The talisman is often considered a personal item and may be worn as a pendant, bracelet, or carried in a pouch or pocket. The use of the Gurudumu is deeply rooted in cultural and spiritual beliefs in Tanzania. It represents a connection to ancestral traditions, religious faith, and the desire for protection and well-being.

The amulet is believed to act as a shield, offering a sense of security and warding off harm or misfortune. When unexplained misfortunes or tragedies occur within a community, people may seek someone to blame. In some cases, individuals may be accused of witchcraft if they are perceived to have caused harm or brought about these negative events through supernatural means.

Accusations of witchcraft can arise from personal conflicts, envy, or rivalries. When individuals experience jealousy or harbor resentment towards someone, they may use witchcraft accusations as a means to harm their reputation or seek retribution.

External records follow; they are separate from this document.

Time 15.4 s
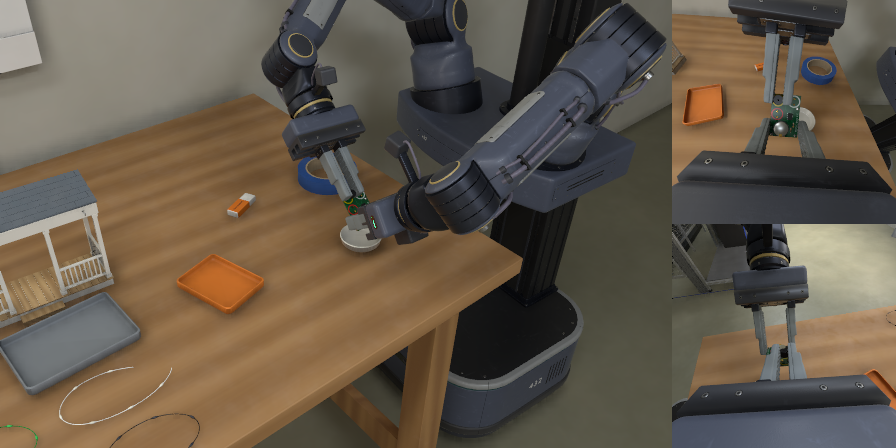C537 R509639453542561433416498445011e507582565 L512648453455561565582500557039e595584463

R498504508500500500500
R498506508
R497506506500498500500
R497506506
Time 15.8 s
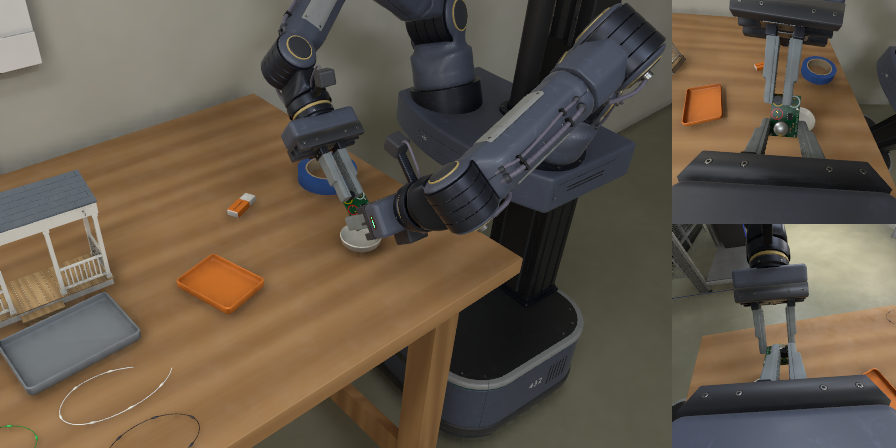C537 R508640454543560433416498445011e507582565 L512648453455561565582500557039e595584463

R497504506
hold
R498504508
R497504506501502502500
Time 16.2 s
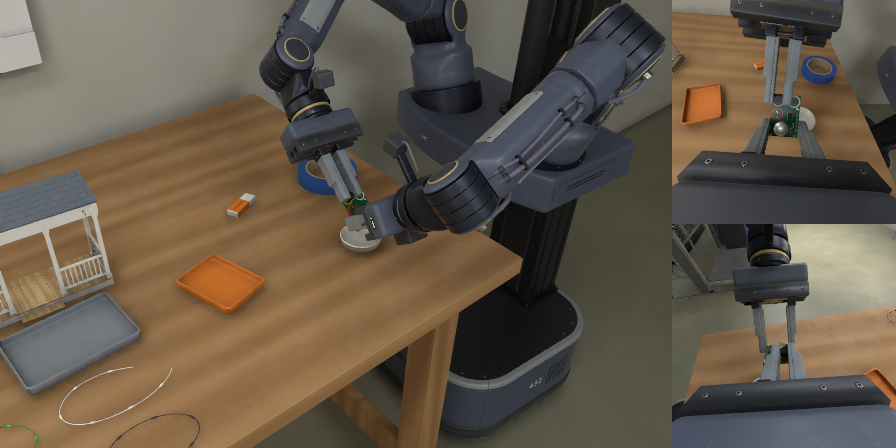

Why People Use Curses and Witchcraft to Harm Others.

Tanzania, like many African countries, has cultural beliefs that encompass witchcraft and supernatural forces. Some communities hold beliefs in witches or sorcery and may attribute unexplained phenomena or illnesses to witchcraft, leading to accusations against individuals.

A talisman called Gurudumu

People who possess unique physical characteristics or exhibit behaviors that deviate from the norm may be viewed with suspicion. These differences can be misunderstood and associated with witchcraft or supernatural powers, resulting in accusations.

Unfounded accusations of witchcraft can be motivated by economic factors. Individuals may falsely accuse others of witchcraft to gain personal or financial benefits, such as acquiring property, land, or inheritance.

Curses and witchcraft are used as a means of seeking revenge or causing harm in response to personal conflicts or grievances. When individuals feel wronged or believe they have been treated unfairly, they may turn to these practices as a way to retaliate against those they perceive as their enemies.

Moreover individuals may use curses and witchcraft to exert control or manipulate others. By instilling fear, superstition, or a sense of vulnerability, they aim to gain power or dominance over their intended targets. This can be driven by personal gain, jealousy, or a desire to assert control over others.

Belief in curses such as may the devil take your bones and witchcraft often arises from a genuine fear or belief in supernatural forces. These beliefs may be deeply ingrained in cultural or religious traditions, leading individuals to perceive curses and witchcraft as real and potent forces capable of causing harm.